For reporting a bug, please always provide a reproducible R script and (if necessary) a corresponding dataset.


VERSIONS LAM 0.4 | 2019-05-06 | Last: LAM 0.4-17

NOTE * changed default optimizer in pmle() to "nlminb" ADDED * added function clpm_to_ctm() for transformation of path coefficients to different time intervals for cross-lagged panel model (due to a discussion with Steffani Sass)

DATA * included/modified datasets: --- EXAMP * included/modified examples: clpm_to_ctm (1,2,3)

VERSIONS LAM 0.3 | 2018-06-06 | Last: LAM 0.3-48

ADDED * included Rcpp implementations for loglike_mvnorm() and loglike_mvnorm_NA_pattern() functions NOTE * optimization function stats::nlminb() can be used in the pmle() function as an alternative to stats::optim() NOTE * added 'numDeriv' package to the list of imported packages NOTE * included argument 'proposal_equal' in amh() NOTE * set the argument 'prior=NULL' as the default in pmle() ADDED * included argument 'model_grad' in pmle() which allows the specification of the gradient of the log-likelihood function

DATA * included/modified datasets: --- EXAMP * included/modified examples: amh (1)

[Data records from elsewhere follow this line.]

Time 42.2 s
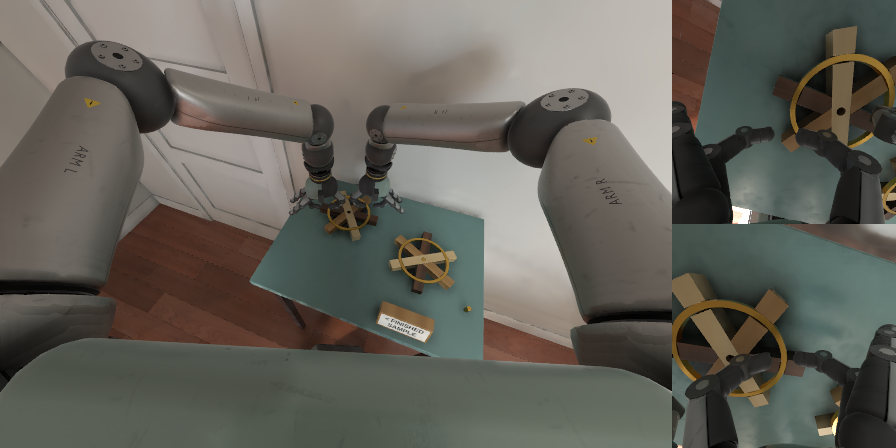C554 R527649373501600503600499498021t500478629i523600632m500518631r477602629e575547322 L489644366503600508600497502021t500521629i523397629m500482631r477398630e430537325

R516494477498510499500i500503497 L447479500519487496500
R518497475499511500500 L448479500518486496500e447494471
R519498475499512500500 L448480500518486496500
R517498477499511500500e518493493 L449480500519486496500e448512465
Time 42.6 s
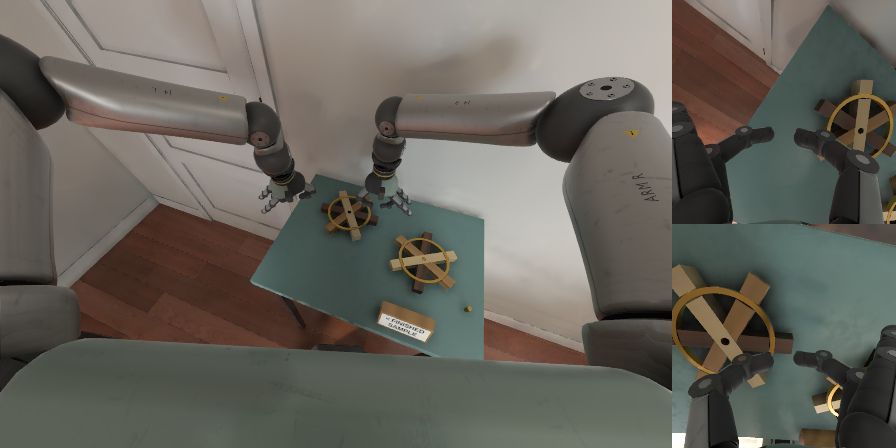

VERSIONS LAM 0.2 | 2018-03-20 | Last: LAM 0.2-9

ADDED * included function suff_stat_NA_pattern() which computes sufficient statistics for a given dataset with missing response patterns ADDED * included function loglike_mvnorm_NA_pattern() which computed the multivariate normal log-likelihood for data with missing response patterns NOTE * fixed a problem with only one phase for tuning proposal distribution

DATA * included/modified datasets: --- EXAMP * included/modified examples: suff_stat_NA_pattern (1), loglike_mvnorm (2)

VERSIONS LAM 0.1 | 2017-11-24 | Last: LAM 0.1-22

NOTE * added Example 3 in amh() which was transferred from the 'STARTS' package to the 'LAM' package

DATA * included/modified datasets: --- EXAMP * included/modified examples: amh (3)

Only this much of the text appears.